Croatia goes to the polls facing migrant wave, economic woes

Zagreb (AFP) - Croatians voted in a general election Sunday with conservatives aspiring to return to power as the EU nation faces a wave of migrants and slowly emerges from six years of recession.

Opinion polls predict a tight race between the ruling centre-left alliance, led by Prime Minister Zoran Milanovic's Social Democrats (SDP), and the rival conservative 'Patriotic Coalition', in Croatia's first parliamentary election since it joined the European Union in 2013.

Neither camp is expected to win an outright majority in the 151-seat parliament, making it likely that the government's make-up will be decided in post-election talks with smaller parties.

"We will prevail... and form the next government by gathering a majority," an upbeat Milanovic told reporters after voting in downtown Zagreb.

Analysts warned that support for the main opposition Croatian Democratic Union (HDZ) tends to be underplayed in surveys, but that the centre-left bloc might have more potential to form a coalition government if votes are split.

The ruling coalition, in power since 2011, has been blamed for failing to reform the country's inefficient public sector or improve the business climate in Croatia, one of the EU's poorest-performing economies.

But the bloc, campaigning with the slogan 'Croatia is Growing', has won back some support thanks to a slight return to economic growth and the government's introduction of some populist measures.

Career diplomat turned premier Milanovic, 49, also appears to have been boosted by his policy towards refugees transiting through Croatia to Slovenia, by both showing compassion and pledging to defend national interests.

Nearly 350,000 migrants have passed through Croatia since mid-September on their way to northern Europe, after Hungary closed its border with Serbia.

The HDZ, which was buoyed by the election of its presidential candidate Kolinda Grabar-Kitarovic in January, has accused the government of lacking control since the start of migrant influx.

The HDZ was ousted in 2011 amid a series of unprecedented scandals involving its former leader and ex-prime minister Ivo Sanader.

- 'Battle for Croatia! -

The party has dominated Croatian politics since the former Yugoslav republic proclaimed independence in 1991, a move that sparked a four-year war with rebel Serbs.
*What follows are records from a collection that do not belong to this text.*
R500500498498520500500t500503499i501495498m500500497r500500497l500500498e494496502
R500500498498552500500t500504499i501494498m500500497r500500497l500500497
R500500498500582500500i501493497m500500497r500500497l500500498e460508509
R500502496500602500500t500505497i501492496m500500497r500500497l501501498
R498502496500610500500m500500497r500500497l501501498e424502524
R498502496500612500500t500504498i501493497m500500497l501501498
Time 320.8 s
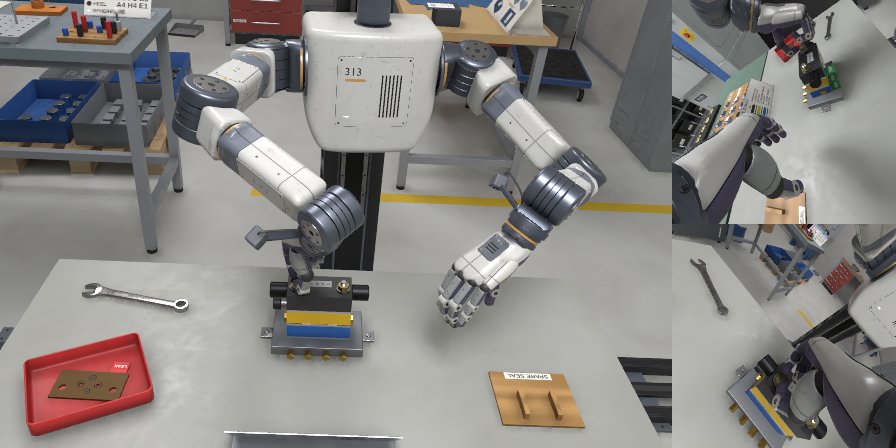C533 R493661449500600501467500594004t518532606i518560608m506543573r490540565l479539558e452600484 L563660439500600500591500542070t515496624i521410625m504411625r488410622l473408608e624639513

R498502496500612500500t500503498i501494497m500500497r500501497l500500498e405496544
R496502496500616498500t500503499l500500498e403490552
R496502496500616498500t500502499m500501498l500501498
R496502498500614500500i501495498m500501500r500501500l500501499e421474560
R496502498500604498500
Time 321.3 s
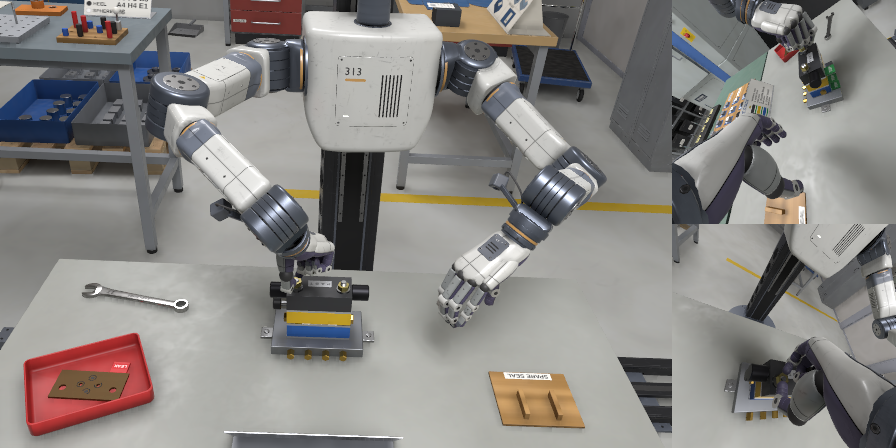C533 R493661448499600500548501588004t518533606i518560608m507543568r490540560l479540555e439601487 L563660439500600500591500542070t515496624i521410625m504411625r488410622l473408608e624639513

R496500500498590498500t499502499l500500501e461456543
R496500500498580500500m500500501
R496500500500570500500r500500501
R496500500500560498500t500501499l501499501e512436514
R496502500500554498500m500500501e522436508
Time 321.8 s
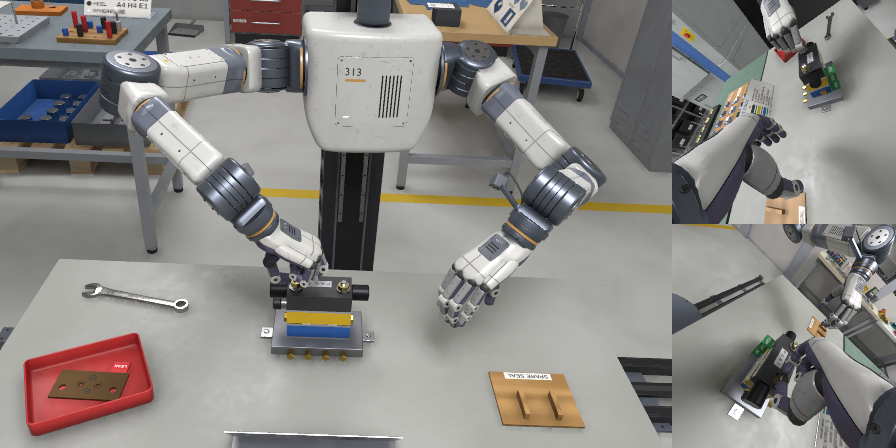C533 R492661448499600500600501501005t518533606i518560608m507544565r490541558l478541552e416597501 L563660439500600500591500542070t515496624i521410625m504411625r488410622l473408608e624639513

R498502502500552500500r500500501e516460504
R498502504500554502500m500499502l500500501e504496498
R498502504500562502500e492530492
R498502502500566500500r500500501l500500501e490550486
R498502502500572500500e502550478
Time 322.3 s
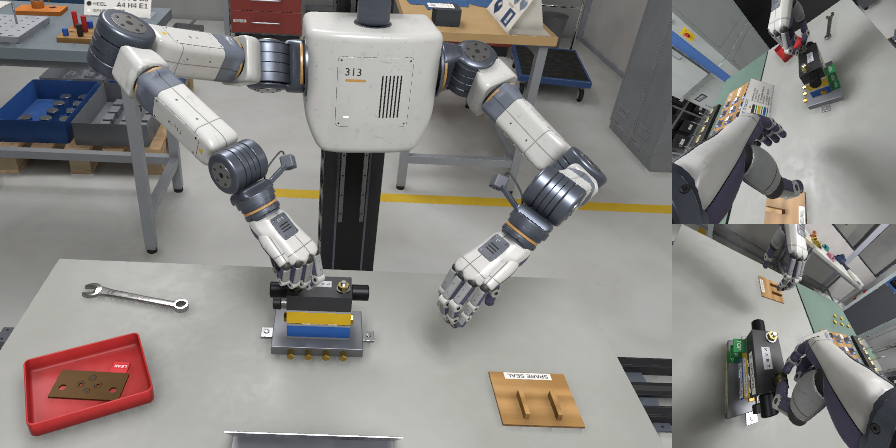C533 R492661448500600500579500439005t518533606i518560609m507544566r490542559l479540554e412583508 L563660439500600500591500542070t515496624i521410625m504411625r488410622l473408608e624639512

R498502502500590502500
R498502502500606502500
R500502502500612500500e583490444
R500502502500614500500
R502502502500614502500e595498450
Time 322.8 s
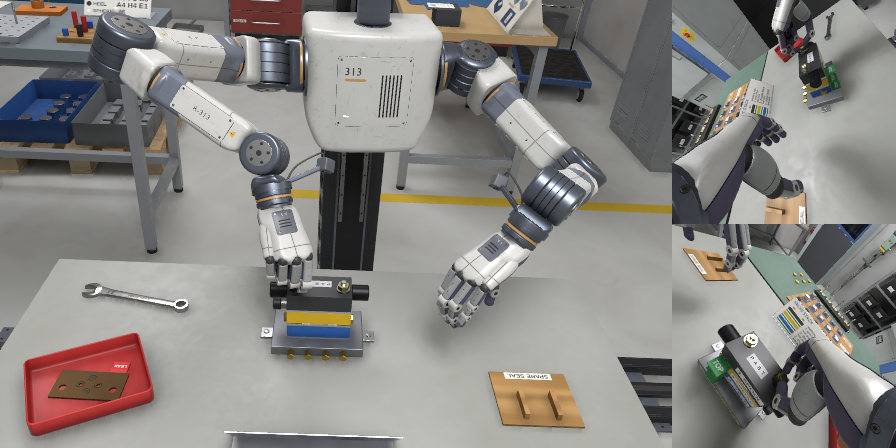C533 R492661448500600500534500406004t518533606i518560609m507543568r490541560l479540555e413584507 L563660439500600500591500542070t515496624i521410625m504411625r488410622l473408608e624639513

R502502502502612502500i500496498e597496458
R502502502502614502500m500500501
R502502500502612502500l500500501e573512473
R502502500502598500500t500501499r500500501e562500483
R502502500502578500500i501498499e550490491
"We will be the winners, you will see tonight," assured HDZ leader Tomislav Karamarko after voting in the capital.

The 56-year-old former spy chief has run an electoral campaign heavy in patriotic rhetoric, glorifying his party's late founder and 'Father of the Nation', Franjo Tudjman.

"This is a battle for Croatia!" he declared at a 15,000-strong rally on Thursday, intimating that his SDP rivals, with communist roots in the former Yugoslavia, were anti-independence.

The government has meanwhile consistently accused the opposition of corruption.

Analysts and many Croatians say neither of the two main blocs have provided comprehensive solutions to economic problems.

Although a return to growth of nearly one percent is expected this year, public debt stands at nearly 90 percent of gross domestic product and unemployment at 16.2 percent in September -- 43.1 percent among youths.

"The focus should be the economy and employment," said Maja Bacic, a 45-year-old administrator, after voting in downtown Zagreb.

She said she would vote for the SDP although it is "not an ideal choice", adding that the HDZ "only talks about the past and about the 1990s war, which ended 20 years ago".

Lucija Matkovic, a 23-year-old economist, said she would vote for the HDZ because "the current government did nothing".

Some fed up voters are opting for smaller parties such as newcomer Most (meaning 'Bridge' in Croatian), which could end up playing a key role in post-election negotiations.

The polls are to close at 1800 GMT with 3.8 million Croatians eligible to vote.